I Get A Kick Out Of You - Louis Armstrong
My Heart Belongs To Daddy - Anita O'day
I've Got You Under My Skin - Ella Fitzgerald
After You, Who? - Helen Merrill
So In Love - Dinah Washington
Too Darn Hot - Mel Torme
Just One Of Those Things - Sarah Vaughan
Get Out Of Town - Shirley Horn
Love For Sale - Billie Holiday
From This Moment On - Anita O'day
Night And Day - Fred Astaire
Give Him The Ooh-La-La - Blossom Dearie
Ev'rything I Love - Morgana King
Miss Otis Regrets (She's Unable To Lunch Today) - Ella Fitzgerald
All Of You - Helen Merrill
You're The Top - Louis Armstrong
Most Gentleman Don't Like Love - Betty Carter


Disc: 3

What Is This Thing Called Love? - Charlie Parker And His Orchestra
Love For Sale - Al Cohn-Zoot Sims Quintet
Begin The Beguine - Art Tatum
My Heart Belongs To Daddy - Dizzy Gillespie Quintet
Get Out Of Town - Roland Kirk Quartet
Easy To Love - Sonny Stitt Quartet
I Get A Kick Out Of You - Clifford Brown-Max Roach Quintet
Night And Day - Stan Getz And Bill Evans
Just One Of Those Things - Bud Powell
You'd Be So Nice To Come Home To - Ben Webster And Coleman Hawkins
Anything Goes - Tal Farlow Trio
I Love You - Oscar Peterson Trio
I've Got You Under My Skin - Bill Evans And Jim Hall
I Concentrate On You - Max Roach Sextet
....there isn't a Cole Porter collection in the known universe to compare -- it is peerless.
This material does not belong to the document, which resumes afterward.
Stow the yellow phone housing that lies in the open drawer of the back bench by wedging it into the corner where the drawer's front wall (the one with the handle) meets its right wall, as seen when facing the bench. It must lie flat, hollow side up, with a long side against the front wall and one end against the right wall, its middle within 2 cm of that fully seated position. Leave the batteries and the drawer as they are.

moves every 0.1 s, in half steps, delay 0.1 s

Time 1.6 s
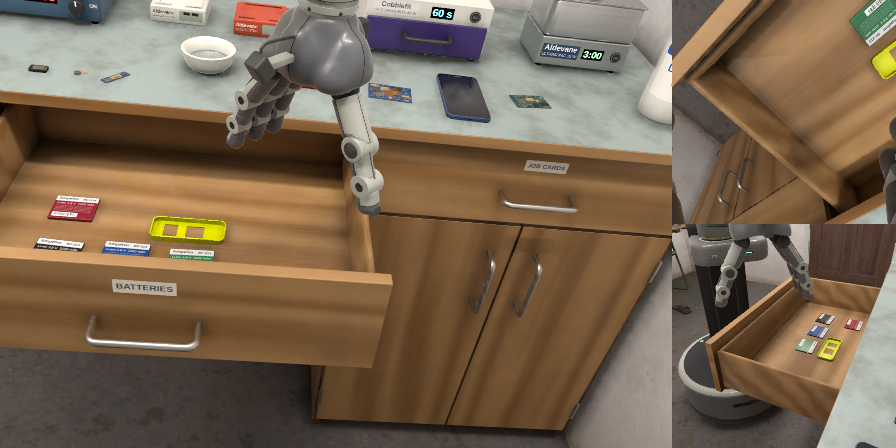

I mean, So in Love by Dinah Washington ? I Get a Kick Out of You by Louis Armstrong with Oscar Peterson ? These are like the 20th Century versions of Longinus's citation of Sappho's poem of jealousy in On the Sublime -- nothing can hold a candle to them.
posted by y2karl at 10:24 PM on June 9, 2016 [2 favorites]


Volume 2 appears to be on Google Music, albeit under the collection title I Get A Kick Out Of You. Volumes 1 and 3 can't be seen.
posted by Going To Maine at 10:53 PM on June 9, 2016


To tell the truth, I should have stuck with just Volume 2 -- that is the heart of it, the quintessential.

Had I the energy to get up and whip out the lap top instead of tapping on this phone, I would have linked the YouTubes of those two songs -- and, for a fact, I did a post with Louis Armstrong's I Get a Kick Out of You. I will link to it tomorrow and the Dinah Washington, too.
posted by y2karl at 11:45 PM on June 9, 2016 [2 favorites]


It's Porter's astonishing skill as a lyricist that always strikes me. The full version of You're The Top is very seldom sung, but well worth checking out. In the later verses, you can see he's challenging himself with ever-more-impossible rhymes, and yet pulling them off triumphantly every time.

That song, as we know, repeatedly underlines how great someone else is by contrasting this with the singer's own lowly nature. This fragment seems particularly appropriate in 2016:

I'm the nominee of the G.O.P.
Or GOP!
But if, baby, I'm the bottom,
You're the top!

Like all Porter's songs, this one gains an extra dimension when heard in the context of the full show - in this case, Anything Goes. That way you get a sense of the character singing it and where the song's emotional content is coming from.